- Date: February 18, 2020
- Publisher: Archaia

Creative team
- Writers: Frank “Big Black” Smith and Jared Reinmuth
- Artist: Améziane
- Letterer: AndWorld Design
- ISBN: 978-1-68415-479-1

= Big Black: Stand at Attica =

2020 graphic memoir by Frank "Big Black" Smith

Big Black: Stand at Attica is a biographical graphic by Frank “Big Black” Smith, co-written with Jared Reinmuth and illustrated by Améziane. It was published in 2020 by Archaia, fifteen years after Smith's death.

== Background ==
Big Black tells the story of the 1971 Attica Prison riot from Frank “Big Black” Smith's perspective, including the events in Smith's life leading up to his imprisonment and his fight for reparations in the riot's aftermath that would stretch until 1997. Smith was an inmate who acted as head of security during the riot, ensuring the safety of hostage, and was tortured by prison guards during the uprising. After his release in 1983, he become a paralegal and investigator. Smith died in 2004.

Jared Reinmuth is the stepson of Dan Meyers, who acted as an attorney for Smith and other Attica inmates. He was chosen to write the biography by Smith and Smith's wife Pearl before the former's death.

Work on the book began in 1997.

== Reception ==
Publishers Weekly noted the art's "expressive realism and muted colors [that] invoke a nostalgic 1970s pulp effect." and concluded that "this penetrating portrait of a broken correctional system and a flawed man focuses on his legacy of courage, which towers over the forces stacked against him." In a starred review, Library Journal stated it was "sure to be one of the most discussed books this year."

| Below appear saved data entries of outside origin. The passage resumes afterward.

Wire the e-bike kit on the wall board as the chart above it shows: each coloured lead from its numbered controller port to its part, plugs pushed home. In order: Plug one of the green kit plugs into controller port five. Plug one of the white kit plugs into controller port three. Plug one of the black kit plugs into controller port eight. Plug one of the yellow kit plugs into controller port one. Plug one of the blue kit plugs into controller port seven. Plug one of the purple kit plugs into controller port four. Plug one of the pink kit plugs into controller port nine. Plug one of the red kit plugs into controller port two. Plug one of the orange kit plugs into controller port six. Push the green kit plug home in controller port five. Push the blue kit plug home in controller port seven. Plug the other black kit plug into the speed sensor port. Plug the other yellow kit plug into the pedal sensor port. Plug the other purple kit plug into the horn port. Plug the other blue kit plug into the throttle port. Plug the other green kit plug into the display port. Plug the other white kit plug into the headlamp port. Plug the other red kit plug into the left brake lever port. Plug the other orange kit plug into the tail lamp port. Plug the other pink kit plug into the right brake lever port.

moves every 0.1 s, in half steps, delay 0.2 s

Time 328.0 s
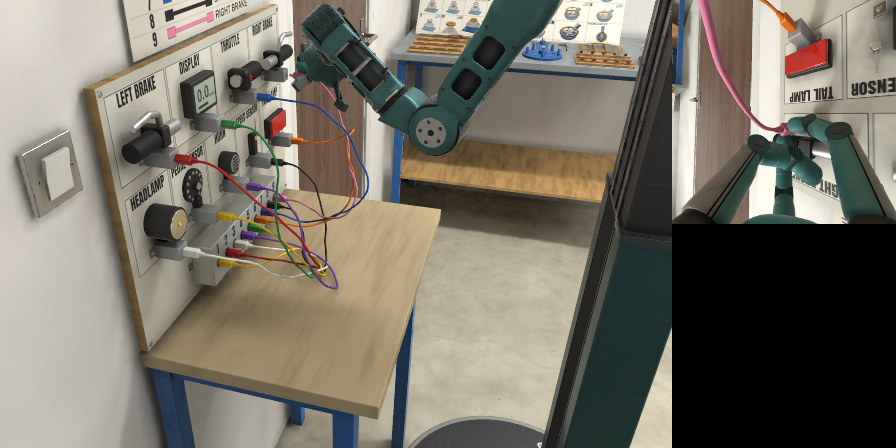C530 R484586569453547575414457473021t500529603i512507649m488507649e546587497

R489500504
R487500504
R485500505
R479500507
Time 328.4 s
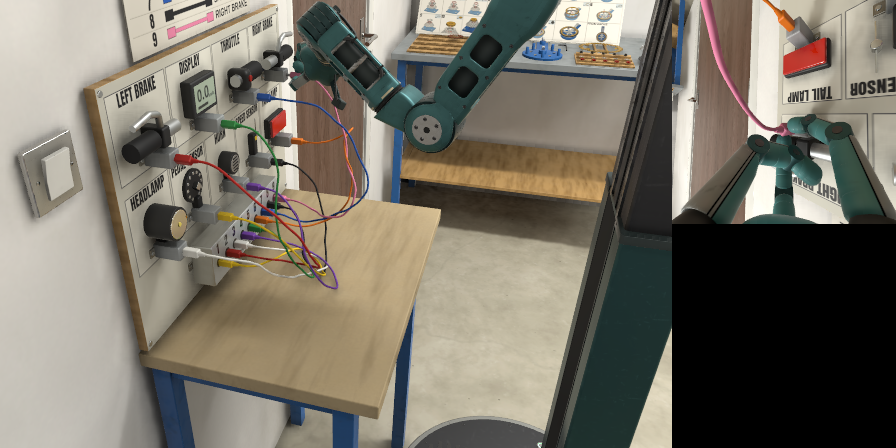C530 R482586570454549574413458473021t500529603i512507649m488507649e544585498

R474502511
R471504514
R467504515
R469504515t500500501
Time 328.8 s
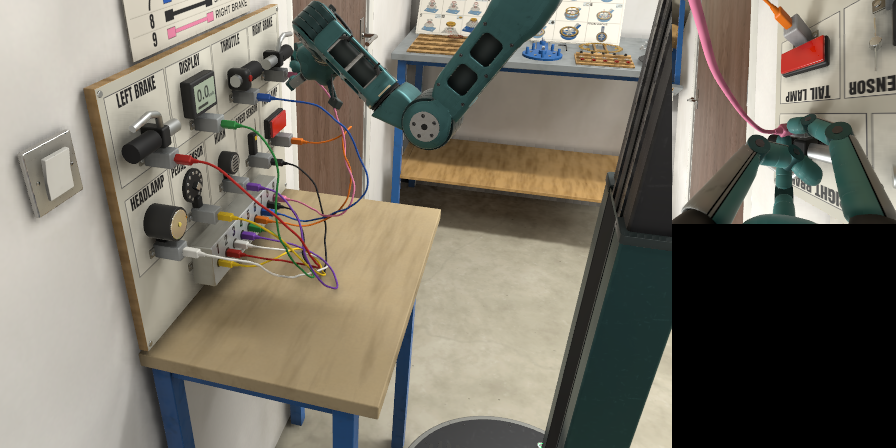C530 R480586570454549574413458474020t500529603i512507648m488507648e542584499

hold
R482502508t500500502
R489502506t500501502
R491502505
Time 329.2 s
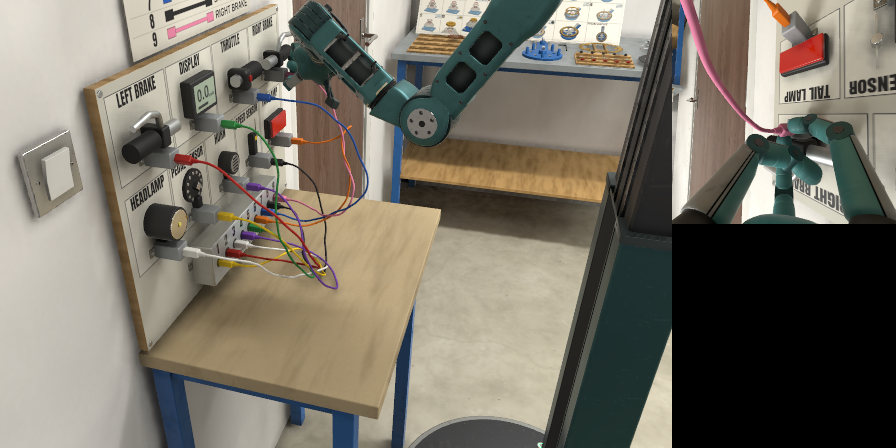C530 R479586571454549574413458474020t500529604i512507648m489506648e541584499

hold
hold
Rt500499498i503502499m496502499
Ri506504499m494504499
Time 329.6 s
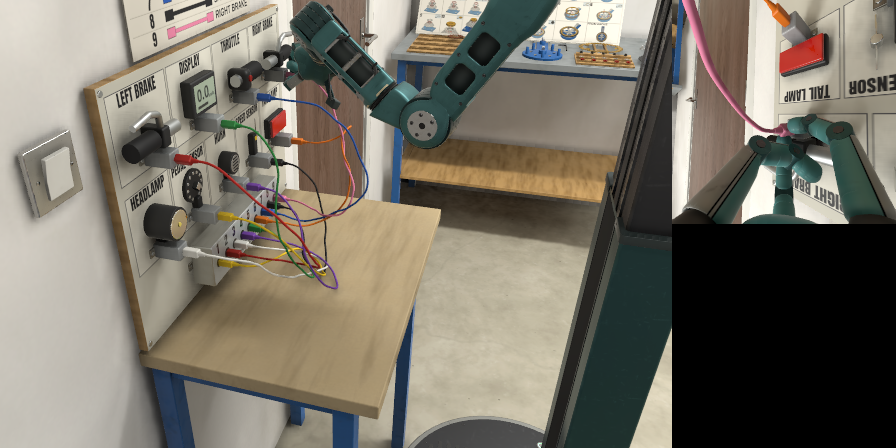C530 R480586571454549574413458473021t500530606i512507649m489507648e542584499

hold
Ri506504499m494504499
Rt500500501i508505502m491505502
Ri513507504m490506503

Ally Russell Shields of Broken Frontier said the book "feels no less timely today." Shields noted that while the book "quite rightly" did not downplay the "relentless violence, both physical and psychological, committed against the inmates" and "hateful racist language spouted by those in Government, the media, and the general public", the mature content may limit the accessibility for younger audiences "which might otherwise benefit from its timely message." Shields also wished there had been more transparency regarding the work's authorship, given how the book had released over fifteen years after Smith's death.

Big Black was a finalist for the 2021 Eisner Award for Best Reality-Based Work. It was also included in the top ten on the 2020 Graphic Novels & Comics Round Table's Best Graphic Novels for Adults list.